Near Concord, California

December 19, 1973

The Morning Marine Layer...

Low clouds hung 500 feet over the Diablo Valley of California, and fog obscured the sky as a small low-wing plane rose into the air above Buchanan Field. A slight, eight-knot wind blew from the northeast.

Keith K. Griffiths, a native of San Francisco, devout Mormon, and an Army veteran, was the president and chief engineer of Electaire Systems Inc. of Concord, and also a quality control consultant and a civil engineer, was flying to Oxnard to give a lecture.

"Man of the Year"...

Mr. Griffiths was given the Contra Costa County Dental Society's "Man of the Year" award in 1967 after his firm presented a gift of dental operating equipment to John Muir Hospital in Walnut Creek. As a pilot, he had over 200 hours of flight time, having earned his license in August of that year.

His nephew, Brett K. Griffiths, 17, joined him on the flight. Born in Santa Rosa, California, he was a painter who moved to Concord about five months prior. He had worked in Monterey before and was apparently on his way there.

The plane, a Piper PA-22 ‘Colt’, tail number N8254C, belonged to Dr. Joseph Kent Heaps. Griffiths had been known to borrow Heaps’ plane several times before.

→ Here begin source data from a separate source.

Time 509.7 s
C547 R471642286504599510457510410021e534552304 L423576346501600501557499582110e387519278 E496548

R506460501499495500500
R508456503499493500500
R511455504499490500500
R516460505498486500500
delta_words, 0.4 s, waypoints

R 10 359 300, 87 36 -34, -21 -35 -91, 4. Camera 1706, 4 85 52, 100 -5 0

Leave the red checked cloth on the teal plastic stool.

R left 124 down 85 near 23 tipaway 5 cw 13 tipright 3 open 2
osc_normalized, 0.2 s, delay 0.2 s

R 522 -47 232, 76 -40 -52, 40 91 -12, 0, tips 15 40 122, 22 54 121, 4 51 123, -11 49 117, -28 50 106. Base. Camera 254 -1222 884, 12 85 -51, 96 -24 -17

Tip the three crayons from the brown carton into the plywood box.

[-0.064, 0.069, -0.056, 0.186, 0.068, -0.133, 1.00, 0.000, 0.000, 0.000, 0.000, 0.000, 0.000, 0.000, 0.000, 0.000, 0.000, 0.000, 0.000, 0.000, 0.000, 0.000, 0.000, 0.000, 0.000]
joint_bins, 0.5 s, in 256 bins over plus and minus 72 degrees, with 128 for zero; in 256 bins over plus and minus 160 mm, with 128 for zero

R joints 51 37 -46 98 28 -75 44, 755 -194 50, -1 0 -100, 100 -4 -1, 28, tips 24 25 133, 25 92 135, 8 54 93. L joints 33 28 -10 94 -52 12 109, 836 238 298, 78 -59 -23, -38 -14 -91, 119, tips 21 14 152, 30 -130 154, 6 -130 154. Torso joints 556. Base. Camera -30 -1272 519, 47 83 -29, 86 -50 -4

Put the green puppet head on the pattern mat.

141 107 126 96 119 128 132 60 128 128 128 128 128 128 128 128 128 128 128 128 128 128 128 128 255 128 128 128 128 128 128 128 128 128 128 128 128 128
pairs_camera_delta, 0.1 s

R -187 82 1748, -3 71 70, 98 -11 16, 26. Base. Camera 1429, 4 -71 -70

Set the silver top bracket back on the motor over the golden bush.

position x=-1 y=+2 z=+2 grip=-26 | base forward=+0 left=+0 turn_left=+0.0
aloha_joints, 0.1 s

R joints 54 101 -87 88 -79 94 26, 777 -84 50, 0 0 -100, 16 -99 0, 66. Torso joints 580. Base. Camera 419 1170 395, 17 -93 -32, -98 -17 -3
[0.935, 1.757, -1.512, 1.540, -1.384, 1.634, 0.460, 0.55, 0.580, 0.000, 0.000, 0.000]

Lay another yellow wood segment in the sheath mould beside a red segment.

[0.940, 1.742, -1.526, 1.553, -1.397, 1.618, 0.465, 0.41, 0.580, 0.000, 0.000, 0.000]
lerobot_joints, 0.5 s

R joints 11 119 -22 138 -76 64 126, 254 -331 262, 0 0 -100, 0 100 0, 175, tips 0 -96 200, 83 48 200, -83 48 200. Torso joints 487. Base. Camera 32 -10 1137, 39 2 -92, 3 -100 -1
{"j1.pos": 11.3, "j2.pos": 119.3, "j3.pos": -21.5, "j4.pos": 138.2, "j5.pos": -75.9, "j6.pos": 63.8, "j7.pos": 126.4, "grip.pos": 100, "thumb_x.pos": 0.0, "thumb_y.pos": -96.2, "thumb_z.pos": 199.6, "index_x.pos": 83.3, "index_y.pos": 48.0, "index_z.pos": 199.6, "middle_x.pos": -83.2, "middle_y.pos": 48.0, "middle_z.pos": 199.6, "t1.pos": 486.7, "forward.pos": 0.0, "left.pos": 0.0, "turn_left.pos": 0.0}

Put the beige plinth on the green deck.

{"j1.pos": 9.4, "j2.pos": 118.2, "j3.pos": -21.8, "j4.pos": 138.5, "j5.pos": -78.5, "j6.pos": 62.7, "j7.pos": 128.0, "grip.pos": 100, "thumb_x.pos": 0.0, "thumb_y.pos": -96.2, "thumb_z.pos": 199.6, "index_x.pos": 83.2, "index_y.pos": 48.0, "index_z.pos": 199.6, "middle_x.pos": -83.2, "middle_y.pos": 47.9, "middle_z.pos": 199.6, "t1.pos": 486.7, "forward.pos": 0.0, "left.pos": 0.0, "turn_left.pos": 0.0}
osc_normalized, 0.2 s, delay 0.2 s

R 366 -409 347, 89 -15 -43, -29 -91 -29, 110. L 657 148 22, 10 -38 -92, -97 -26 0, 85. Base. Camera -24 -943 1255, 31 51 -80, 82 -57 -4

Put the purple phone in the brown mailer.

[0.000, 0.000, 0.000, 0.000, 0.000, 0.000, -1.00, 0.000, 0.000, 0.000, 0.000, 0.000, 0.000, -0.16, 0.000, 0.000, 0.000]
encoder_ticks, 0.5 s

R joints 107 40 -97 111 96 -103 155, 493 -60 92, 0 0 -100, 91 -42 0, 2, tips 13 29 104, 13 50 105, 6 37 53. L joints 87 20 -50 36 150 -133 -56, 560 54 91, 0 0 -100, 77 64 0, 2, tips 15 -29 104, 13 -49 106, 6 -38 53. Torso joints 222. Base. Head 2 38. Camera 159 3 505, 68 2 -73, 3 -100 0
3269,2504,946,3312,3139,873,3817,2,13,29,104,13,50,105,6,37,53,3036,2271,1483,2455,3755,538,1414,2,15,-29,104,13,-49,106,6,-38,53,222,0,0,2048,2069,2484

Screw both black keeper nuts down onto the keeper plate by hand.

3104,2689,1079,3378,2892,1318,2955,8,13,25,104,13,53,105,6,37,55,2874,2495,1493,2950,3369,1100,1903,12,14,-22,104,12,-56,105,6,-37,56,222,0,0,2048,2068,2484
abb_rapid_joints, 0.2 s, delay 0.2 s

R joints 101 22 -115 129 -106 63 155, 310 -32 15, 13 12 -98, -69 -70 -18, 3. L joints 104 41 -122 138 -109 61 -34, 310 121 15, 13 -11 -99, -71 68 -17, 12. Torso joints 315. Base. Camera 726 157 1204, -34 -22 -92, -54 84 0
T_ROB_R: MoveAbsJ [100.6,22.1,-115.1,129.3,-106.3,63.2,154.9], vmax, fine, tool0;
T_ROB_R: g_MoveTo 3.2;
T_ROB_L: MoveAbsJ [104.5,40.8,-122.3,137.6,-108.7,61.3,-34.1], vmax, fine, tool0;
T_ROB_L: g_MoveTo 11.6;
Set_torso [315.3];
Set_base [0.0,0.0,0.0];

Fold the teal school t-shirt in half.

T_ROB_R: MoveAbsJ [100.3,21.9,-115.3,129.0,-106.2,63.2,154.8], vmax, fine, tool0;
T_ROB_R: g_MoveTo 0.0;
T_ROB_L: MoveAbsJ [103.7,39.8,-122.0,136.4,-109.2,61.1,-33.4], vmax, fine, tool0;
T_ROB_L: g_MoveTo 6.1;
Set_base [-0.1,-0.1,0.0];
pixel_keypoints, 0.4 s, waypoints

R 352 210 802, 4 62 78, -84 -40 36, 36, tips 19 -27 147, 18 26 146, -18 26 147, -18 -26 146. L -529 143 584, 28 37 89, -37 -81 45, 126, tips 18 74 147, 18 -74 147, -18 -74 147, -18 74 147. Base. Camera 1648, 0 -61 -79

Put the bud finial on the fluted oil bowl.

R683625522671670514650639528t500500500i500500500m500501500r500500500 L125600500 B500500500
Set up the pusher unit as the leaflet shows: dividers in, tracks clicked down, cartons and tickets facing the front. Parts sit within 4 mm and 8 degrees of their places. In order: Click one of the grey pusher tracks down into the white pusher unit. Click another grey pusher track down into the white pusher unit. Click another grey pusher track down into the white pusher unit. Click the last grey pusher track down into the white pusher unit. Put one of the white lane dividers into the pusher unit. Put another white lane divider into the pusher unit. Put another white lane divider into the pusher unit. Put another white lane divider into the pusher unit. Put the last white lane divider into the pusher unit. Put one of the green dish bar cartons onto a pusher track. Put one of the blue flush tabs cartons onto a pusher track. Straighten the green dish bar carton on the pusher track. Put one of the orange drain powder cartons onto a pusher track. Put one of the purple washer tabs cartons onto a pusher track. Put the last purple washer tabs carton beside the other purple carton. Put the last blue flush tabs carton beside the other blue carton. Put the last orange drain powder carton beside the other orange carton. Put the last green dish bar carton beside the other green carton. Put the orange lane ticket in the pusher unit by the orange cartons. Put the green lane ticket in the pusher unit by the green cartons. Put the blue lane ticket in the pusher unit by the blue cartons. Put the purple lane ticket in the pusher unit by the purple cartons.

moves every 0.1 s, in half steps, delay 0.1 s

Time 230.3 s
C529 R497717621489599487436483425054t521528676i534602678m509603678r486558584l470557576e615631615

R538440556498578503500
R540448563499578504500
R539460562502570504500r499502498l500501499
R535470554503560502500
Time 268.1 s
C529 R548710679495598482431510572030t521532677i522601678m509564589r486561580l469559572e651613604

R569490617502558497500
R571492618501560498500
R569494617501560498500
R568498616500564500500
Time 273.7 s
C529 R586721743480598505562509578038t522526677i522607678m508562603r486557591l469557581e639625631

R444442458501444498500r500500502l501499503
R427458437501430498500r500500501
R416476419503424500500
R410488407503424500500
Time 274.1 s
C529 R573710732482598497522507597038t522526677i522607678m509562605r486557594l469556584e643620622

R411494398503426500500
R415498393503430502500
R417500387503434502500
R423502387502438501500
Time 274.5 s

Shortly into the initial climb after takeoff, something happened, and witnesses said the plane exploded when it hit a marshy field shortly after 6 a.m., digging a sizeable hole in the ground. Only the metal outlines of the plane were left after the crash. Ironically, the Contra Costa County Coroner's Office made the identification of the two bodies from dental charts.

First Lessons Ignored...

Investigators from the Federal Aviation Agency and the National Transportation Safety Association inspected the crash site to try to determine what caused the crash, and concluded that the pilot had inadequate preflight preparation, & initiated the flight into adverse weather conditions, and suffered spatial disorientation in the clouds. The resulting vertigo caused Griffiths to lose control of the plane.